For people who have regular medical follow-up, it is quite possible to identify if a person is likely to become diabetic. He was then diagnosed with prediabetes. New research has shown that there are several types of prediabetes and this information is very important to assess the course of the disease in the affected patient.
A discovery that will provide a better understanding of the treatment and prevention of diabetes
A team of German researchers from the Deutsches Zentrum für Diabetesforschung (DZD) – the German diabetes research center – has identified six subtypes of prediabetes. Based on a 25-year longitudinal study, researchers found that prediabetes does not always present in the same way, thus making it possible to identify more precisely the patients most likely to develop diabetes. This discovery will also allow clinicians to improve therapies and preventive approaches for patients with the disease.
” One of the goals of the DZD is to develop precise preventive and therapeutic measures, i.e. the right prevention or treatment for the right group of people at the right time. », Explained Professor Martin Hrabe de Angelis, Executive Director of DZD, in a statement. It is important to know that type 2 diabetes usually develops slowly. As blood sugar levels rise, doctors can diagnose patients with prediabetes this way. A patient is then said to be prediabetic when his blood sugar is systematically higher than normal, but not high enough to be considered as type 2 diabetes.

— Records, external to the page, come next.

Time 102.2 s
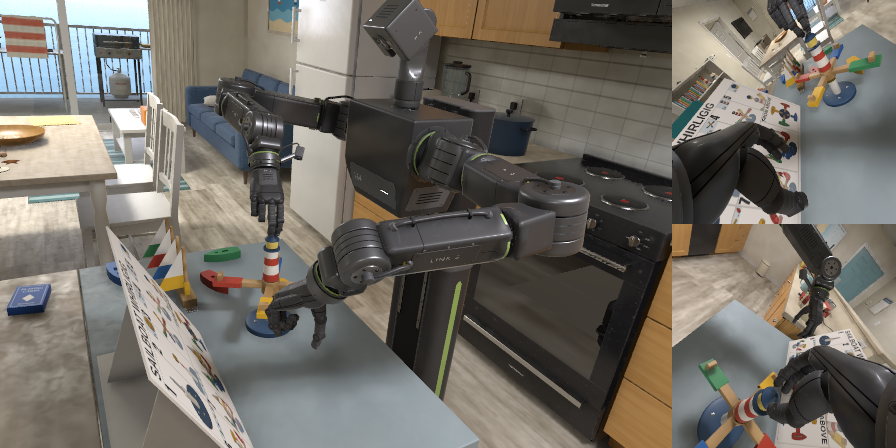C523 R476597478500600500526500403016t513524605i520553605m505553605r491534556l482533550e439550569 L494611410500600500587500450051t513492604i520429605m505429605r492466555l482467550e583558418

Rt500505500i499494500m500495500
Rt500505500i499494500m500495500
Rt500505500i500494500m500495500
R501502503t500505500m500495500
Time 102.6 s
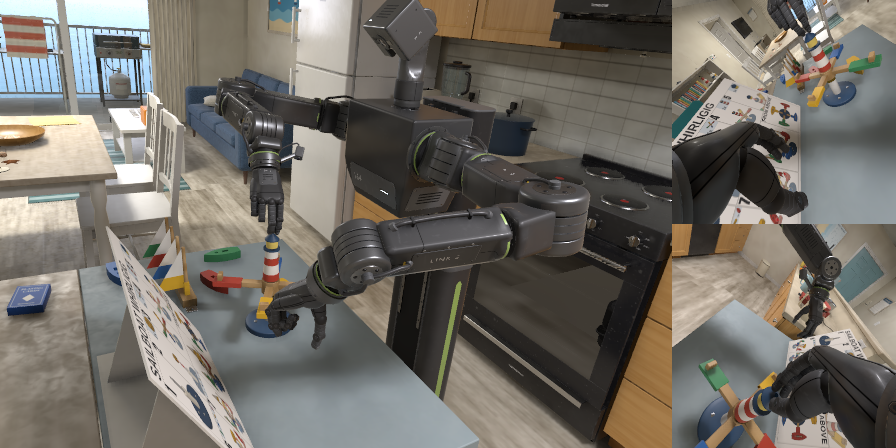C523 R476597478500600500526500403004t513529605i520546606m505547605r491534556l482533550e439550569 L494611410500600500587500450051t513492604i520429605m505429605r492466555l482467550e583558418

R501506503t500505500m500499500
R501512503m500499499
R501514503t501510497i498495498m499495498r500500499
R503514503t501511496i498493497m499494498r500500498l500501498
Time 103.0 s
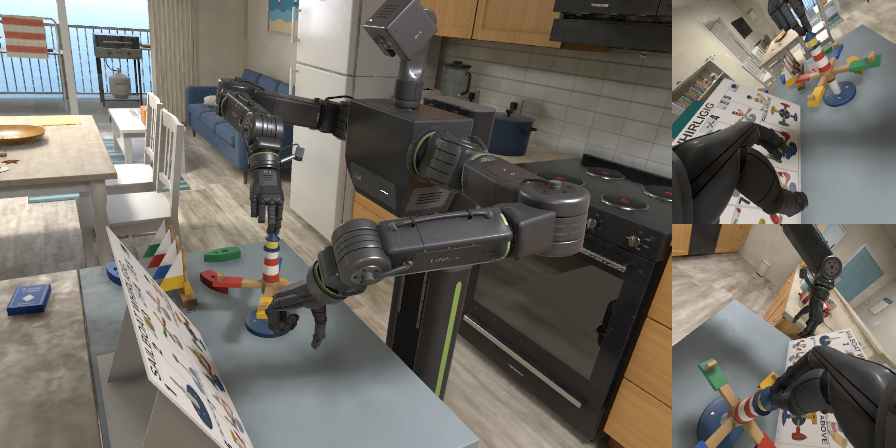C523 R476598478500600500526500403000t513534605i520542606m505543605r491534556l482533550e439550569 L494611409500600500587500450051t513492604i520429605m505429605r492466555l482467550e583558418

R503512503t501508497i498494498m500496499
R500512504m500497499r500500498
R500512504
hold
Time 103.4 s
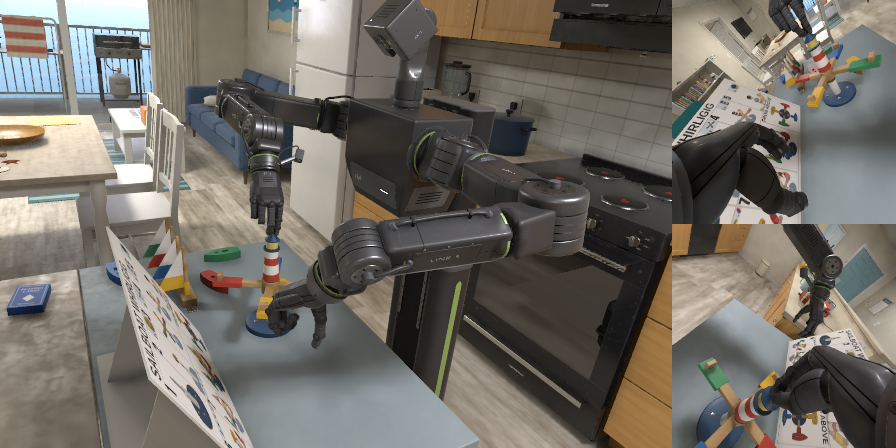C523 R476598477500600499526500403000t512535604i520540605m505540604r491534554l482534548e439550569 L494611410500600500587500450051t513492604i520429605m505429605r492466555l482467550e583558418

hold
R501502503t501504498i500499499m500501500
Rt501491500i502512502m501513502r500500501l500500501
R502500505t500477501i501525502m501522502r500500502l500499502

Most importantly, not all people with prediabetes necessarily develop type 2 diabetes. For some, these high blood sugar levels can be relatively harmless and symptomless. But for others, prediabetes can be an early sign of serious illness. To arrive at these conclusions, the researchers carried out a regular follow-up on 900 individuals. Among the follow-ups carried out in volunteers, we can cite the evaluation of their glycemia, their blood lipid level, the distribution of body fat, genetic risk and liver fat. This preliminary analysis was confirmed by a second follow-up carried out on 7,000 volunteers in the United Kingdom.